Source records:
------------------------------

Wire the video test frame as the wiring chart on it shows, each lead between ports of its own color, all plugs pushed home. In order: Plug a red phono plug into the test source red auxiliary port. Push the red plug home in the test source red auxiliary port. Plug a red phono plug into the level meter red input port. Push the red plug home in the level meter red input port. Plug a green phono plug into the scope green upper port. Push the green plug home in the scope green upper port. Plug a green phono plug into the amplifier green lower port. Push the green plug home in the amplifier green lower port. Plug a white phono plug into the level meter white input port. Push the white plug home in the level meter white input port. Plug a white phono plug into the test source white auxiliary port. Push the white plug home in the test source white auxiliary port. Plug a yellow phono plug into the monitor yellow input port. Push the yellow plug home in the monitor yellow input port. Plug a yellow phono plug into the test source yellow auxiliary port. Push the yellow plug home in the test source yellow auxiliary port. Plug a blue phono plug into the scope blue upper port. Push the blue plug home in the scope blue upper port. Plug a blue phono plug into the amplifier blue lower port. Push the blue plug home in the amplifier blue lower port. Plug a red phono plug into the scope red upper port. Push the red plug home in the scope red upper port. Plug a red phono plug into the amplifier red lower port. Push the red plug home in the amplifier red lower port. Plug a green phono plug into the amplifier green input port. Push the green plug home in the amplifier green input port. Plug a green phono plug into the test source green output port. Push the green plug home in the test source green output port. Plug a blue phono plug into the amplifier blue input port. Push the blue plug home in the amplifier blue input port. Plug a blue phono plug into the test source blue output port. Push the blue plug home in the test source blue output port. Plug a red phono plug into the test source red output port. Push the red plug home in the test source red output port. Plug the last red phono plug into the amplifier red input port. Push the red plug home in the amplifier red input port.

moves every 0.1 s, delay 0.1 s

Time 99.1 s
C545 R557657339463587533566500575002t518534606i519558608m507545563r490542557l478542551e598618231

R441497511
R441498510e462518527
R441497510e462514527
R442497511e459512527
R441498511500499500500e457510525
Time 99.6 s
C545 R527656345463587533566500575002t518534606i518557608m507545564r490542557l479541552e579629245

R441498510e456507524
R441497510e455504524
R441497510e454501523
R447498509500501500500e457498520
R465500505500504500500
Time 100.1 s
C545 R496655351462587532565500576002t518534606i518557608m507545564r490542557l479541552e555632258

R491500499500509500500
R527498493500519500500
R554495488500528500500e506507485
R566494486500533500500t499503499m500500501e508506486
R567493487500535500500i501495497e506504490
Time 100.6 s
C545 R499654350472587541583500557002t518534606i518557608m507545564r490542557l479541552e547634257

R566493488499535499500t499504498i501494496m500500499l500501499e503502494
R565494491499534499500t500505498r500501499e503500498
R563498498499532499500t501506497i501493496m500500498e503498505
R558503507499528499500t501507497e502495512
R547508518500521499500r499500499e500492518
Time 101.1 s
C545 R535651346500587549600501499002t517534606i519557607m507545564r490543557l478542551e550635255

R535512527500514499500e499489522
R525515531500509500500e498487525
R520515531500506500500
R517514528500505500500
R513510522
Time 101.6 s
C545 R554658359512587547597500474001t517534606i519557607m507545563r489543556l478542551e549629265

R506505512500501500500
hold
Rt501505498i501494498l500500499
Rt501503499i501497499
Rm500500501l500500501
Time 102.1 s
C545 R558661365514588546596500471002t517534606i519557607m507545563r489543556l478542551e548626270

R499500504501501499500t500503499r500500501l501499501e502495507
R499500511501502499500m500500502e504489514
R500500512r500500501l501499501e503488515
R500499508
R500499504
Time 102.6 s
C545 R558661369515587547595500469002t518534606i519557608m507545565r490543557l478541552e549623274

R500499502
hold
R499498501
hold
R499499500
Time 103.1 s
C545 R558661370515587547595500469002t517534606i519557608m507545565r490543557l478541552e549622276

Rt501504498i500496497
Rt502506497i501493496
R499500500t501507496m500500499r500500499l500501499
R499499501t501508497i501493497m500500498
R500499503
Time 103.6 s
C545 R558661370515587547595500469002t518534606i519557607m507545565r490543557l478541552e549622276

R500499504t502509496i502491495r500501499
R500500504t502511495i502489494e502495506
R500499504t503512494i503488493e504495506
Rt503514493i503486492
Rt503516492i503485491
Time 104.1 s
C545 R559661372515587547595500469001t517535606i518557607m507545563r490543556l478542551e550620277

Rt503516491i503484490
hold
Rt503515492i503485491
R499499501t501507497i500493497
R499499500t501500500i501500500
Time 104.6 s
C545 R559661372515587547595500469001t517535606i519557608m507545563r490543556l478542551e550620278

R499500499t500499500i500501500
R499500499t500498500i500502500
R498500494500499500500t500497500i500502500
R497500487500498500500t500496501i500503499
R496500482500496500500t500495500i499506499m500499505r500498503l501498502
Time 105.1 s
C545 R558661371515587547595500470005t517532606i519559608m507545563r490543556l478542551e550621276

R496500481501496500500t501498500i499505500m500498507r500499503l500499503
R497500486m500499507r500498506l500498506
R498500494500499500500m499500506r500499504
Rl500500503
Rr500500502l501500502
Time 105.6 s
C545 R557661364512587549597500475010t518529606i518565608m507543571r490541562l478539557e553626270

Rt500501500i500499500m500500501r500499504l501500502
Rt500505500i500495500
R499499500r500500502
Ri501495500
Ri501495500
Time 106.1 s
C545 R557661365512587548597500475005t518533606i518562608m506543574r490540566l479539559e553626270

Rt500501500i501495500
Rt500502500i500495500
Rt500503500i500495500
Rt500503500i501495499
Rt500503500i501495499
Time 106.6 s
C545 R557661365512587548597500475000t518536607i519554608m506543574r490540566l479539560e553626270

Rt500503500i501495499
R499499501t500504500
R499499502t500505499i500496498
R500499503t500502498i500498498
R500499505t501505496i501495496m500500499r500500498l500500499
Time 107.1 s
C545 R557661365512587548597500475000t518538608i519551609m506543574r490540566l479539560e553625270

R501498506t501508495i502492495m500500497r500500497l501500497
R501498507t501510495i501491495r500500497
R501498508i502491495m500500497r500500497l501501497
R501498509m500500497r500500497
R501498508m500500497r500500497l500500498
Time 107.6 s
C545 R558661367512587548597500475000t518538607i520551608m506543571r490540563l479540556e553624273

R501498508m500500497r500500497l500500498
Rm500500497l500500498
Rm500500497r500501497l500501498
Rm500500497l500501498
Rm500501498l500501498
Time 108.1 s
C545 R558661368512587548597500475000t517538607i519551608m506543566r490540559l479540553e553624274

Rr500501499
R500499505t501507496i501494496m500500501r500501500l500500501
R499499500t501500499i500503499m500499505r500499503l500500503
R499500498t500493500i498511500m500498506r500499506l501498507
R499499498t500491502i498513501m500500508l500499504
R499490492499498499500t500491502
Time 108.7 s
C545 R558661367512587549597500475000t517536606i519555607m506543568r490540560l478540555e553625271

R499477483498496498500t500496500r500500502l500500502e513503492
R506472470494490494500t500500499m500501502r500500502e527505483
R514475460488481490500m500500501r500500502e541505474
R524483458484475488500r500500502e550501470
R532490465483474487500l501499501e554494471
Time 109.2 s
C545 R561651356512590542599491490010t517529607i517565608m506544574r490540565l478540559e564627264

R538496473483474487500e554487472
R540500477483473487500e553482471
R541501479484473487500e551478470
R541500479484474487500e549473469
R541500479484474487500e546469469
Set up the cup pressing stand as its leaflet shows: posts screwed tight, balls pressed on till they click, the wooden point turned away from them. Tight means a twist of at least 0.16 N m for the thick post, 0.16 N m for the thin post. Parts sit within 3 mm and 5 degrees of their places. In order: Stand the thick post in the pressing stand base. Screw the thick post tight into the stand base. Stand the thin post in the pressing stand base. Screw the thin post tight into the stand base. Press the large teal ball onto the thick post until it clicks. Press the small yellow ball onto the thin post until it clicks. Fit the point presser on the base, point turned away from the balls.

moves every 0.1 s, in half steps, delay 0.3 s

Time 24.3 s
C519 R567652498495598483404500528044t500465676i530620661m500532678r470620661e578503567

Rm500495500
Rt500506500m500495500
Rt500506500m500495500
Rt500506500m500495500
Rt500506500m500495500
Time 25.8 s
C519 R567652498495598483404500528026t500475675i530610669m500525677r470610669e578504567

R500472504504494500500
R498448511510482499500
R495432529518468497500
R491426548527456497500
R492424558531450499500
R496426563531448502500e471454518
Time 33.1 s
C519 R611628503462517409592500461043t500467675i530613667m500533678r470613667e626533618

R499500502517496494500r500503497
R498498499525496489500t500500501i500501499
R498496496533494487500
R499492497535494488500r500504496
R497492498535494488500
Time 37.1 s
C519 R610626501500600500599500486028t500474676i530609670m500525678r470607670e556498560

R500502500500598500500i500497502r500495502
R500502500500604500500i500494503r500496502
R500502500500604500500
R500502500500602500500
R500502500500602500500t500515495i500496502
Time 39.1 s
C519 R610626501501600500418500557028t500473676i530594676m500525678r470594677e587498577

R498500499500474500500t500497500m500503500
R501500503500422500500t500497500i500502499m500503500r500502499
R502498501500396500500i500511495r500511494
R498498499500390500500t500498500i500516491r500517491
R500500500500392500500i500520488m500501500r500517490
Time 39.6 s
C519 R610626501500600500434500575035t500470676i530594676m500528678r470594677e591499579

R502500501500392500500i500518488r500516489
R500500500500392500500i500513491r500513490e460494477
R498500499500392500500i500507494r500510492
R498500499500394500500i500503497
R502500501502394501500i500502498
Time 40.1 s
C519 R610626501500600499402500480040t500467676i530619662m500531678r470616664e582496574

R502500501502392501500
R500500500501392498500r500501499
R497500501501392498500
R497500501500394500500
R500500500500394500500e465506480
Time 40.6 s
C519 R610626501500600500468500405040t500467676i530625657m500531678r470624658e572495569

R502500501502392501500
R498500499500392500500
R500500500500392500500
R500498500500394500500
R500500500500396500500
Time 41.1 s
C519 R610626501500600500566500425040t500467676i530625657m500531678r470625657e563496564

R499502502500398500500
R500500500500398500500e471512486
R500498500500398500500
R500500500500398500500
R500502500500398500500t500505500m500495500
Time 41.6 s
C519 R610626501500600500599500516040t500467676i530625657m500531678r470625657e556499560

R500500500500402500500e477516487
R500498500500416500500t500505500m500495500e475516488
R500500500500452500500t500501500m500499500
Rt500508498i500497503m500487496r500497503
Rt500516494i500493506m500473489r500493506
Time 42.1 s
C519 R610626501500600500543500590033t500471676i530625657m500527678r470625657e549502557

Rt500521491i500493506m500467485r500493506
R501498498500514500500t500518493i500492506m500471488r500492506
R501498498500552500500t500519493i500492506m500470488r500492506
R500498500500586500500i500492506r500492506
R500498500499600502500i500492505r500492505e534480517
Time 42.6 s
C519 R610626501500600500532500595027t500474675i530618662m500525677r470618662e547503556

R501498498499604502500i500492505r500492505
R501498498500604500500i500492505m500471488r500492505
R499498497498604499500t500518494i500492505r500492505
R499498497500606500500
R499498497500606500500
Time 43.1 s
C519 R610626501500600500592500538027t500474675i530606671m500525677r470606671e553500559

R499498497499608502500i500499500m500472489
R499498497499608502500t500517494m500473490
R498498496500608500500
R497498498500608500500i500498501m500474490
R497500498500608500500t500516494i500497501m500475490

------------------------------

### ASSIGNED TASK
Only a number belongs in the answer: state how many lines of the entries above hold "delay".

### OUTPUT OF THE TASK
2